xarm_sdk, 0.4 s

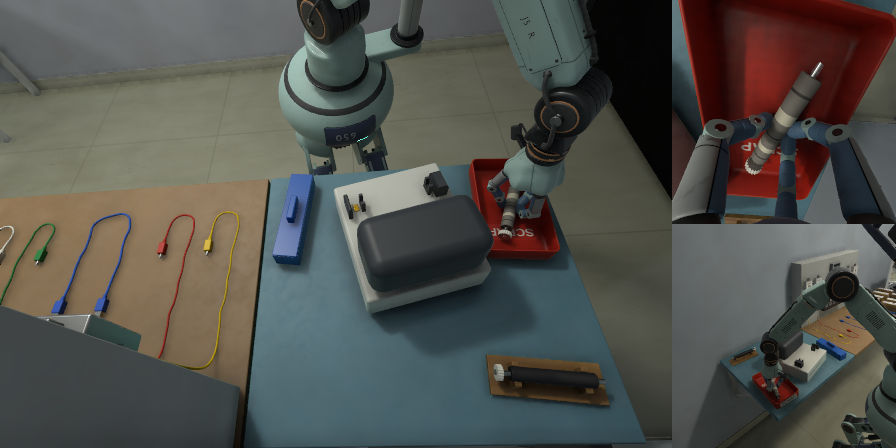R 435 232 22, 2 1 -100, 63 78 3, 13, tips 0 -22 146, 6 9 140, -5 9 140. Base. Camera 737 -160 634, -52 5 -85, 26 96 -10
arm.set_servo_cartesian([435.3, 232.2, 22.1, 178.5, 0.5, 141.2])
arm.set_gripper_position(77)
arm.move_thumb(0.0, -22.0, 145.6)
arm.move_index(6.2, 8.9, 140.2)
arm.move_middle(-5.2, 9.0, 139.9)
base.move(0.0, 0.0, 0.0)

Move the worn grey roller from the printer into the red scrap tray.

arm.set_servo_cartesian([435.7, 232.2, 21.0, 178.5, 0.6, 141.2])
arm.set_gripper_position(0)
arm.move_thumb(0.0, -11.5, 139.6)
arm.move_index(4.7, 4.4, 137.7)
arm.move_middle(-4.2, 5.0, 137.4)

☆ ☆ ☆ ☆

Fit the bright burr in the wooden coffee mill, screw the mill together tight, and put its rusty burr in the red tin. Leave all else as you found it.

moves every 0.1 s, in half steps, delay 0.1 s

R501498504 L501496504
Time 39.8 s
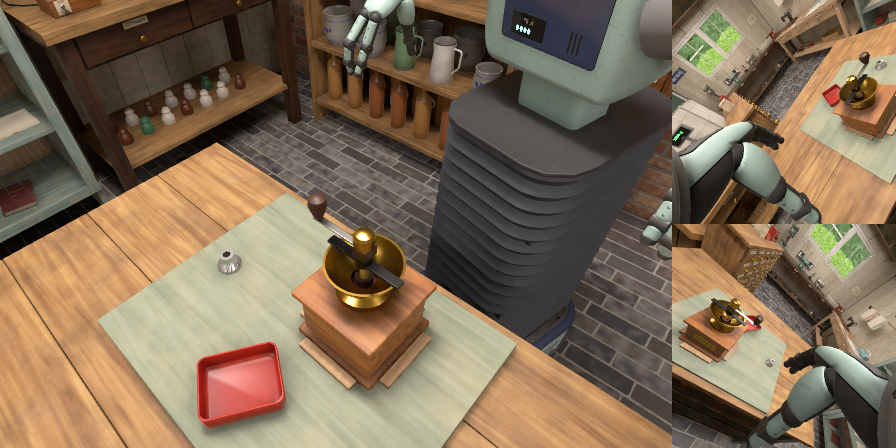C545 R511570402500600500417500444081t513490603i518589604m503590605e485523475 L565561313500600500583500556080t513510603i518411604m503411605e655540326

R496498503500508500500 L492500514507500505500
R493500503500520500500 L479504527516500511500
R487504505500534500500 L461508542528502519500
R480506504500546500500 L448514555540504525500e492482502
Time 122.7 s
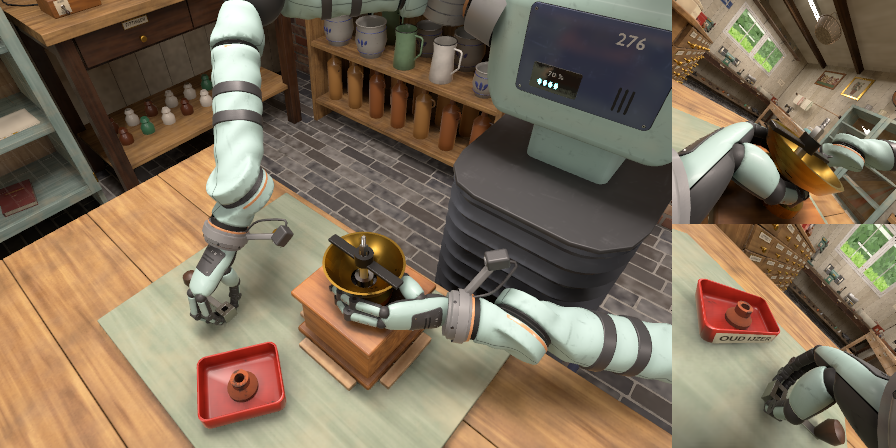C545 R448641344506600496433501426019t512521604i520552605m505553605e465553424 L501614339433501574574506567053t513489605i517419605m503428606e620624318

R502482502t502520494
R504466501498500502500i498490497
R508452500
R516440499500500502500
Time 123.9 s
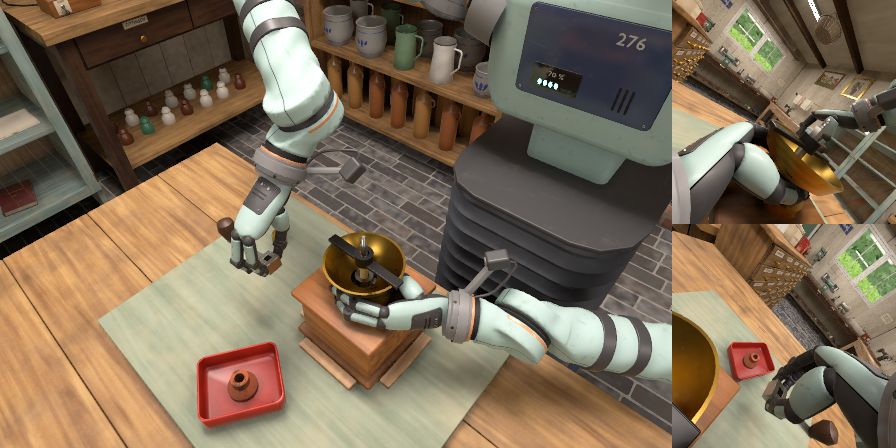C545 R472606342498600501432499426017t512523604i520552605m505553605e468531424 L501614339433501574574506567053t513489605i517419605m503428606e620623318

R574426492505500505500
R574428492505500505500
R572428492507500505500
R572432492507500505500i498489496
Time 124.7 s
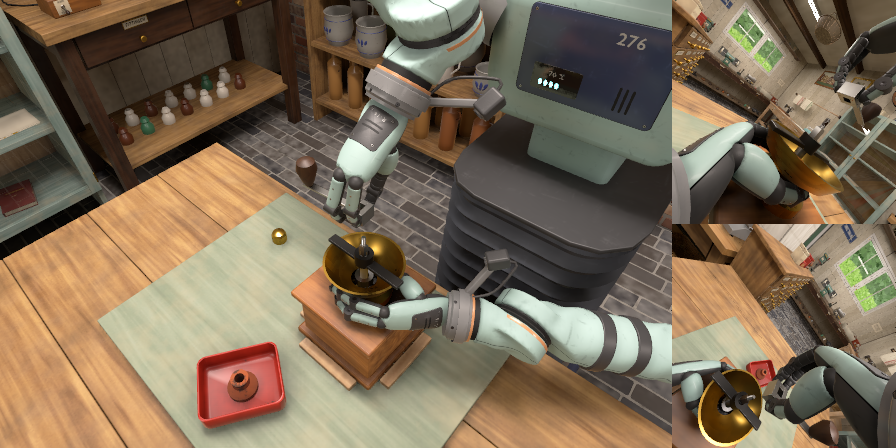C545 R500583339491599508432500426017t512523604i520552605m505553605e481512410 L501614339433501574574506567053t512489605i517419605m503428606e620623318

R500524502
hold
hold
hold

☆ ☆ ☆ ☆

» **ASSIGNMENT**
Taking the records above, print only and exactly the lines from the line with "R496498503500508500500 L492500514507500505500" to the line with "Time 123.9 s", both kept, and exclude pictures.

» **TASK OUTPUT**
R496498503500508500500 L492500514507500505500
R493500503500520500500 L479504527516500511500
R487504505500534500500 L461508542528502519500
R480506504500546500500 L448514555540504525500e492482502
Time 122.7 s
C545 R448641344506600496433501426019t512521604i520552605m505553605e465553424 L501614339433501574574506567053t513489605i517419605m503428606e620624318

R502482502t502520494
R504466501498500502500i498490497
R508452500
R516440499500500502500
Time 123.9 s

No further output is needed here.